The absolute angularity value after the first cycle of abrasion in the Los Angeles machine dropped for coarser particles, but the angularity of newly produced (by breakage) particles was higher than that of initial particles. On the other hand, particles in coarser size classes experienced a lowering of angularity. This can be interpreted as an indication that large particles, as they approach roundness, lose parts that become more angular. With further abrasion, all of the particles experienced a lowering of angularity, with coarser particles being more angular than finer ones in each cycle (Figure 17). This observation is applied only to those particles that were investigated for morphological changes (i.e., coarser than the 20 mm sieve).

4. Conclusions

In this work, the standardised equipment used in rock mechanics for aggregate testing was used for abrasion experiments to evaluate the mass loss and morphological evolution of abraded particles.
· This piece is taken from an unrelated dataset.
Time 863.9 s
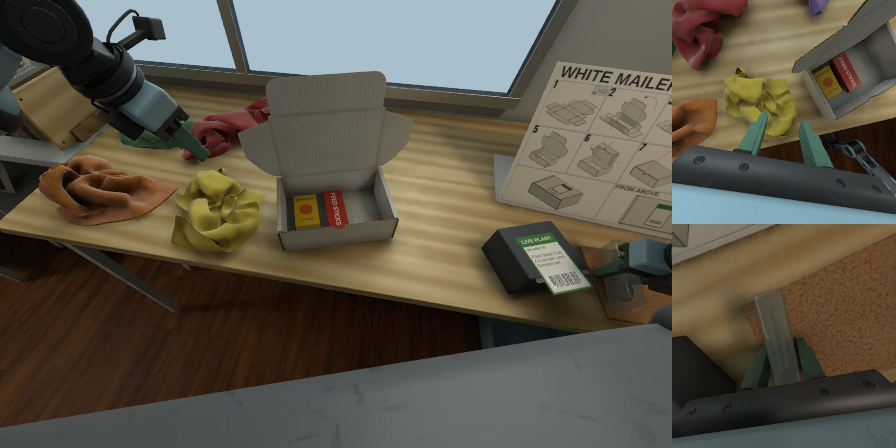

In fluvial abrasion research experiments, wear of material is usually calculated according to the travelling distance of the abraded material. Here, we assessed abrasion according to the input energies (mechanical work) and powers of two different experimental abrasion setups, one in the micro-Deval apparatus and one in the Los Angeles machine. High-energy abrasion (in the Los Angeles machine) resulted in higher abrasion rates than the ones obtained with low-energy abrasion (in the micro-Deval machine). In general, the investigated particles showed the greatest change in the roundness shape aspect, with a greater change during the low-energy abrasion.
Our study results suggest that the key to scaling different tumbling abrasion experiments one to another is in the power and energy applied to the material by the chosen setups. By introducing the “mass loss coefficient”, the measured experimental setup specific mass loss data can be transformed into “specific mass loss”—a percentual loss of mass per initial mass of the material per power unit. Specific mass loss values are then comparable for the two experimental setups and show a good agreement in relation to input energy. This approach might even be applied to natural streams by taking a fraction of fluvial stream power into consideration, which will be a subject of further investigations—as well as for other fields of applied studies investigating abrasion using tumbling experiments (as discussed in the introduction section). Additionally, because of the novelty of the mass loss coefficient, it should be further investigated in abrasion experiments using different materials and further experimental setups, as well as in rigorous analyses of the experimental abrasion results available in the literature. Last but not least, the different morphological changes resulting from the two experimental setups point to the potential of tracking morphological changes in material for the identification of energy-related conditions of the transportation environment.

Author Contributions

Conceptualization: T.K., M.M.; Methodology: T.K., M.M.; Validation: T.K.; Formal Analysis: T.K.; Investigation: T.K., K.L.; Resources: M.M.; Data Curation: T.K.; Writing—Original Draft: T.K.; Writing—Review and Editing: M.M., K.L., T.K.; Visualization: T.K.; Supervision: M.M.; Funding Acquisition: M.M. All authors have read and agreed to the published version of the manuscript.

Funding

This research was funded by the Slovenian Research Agency, PhD grant of the first author, and research core funding No. P2-0180. The APC was funded by the Slovenian Research Agency.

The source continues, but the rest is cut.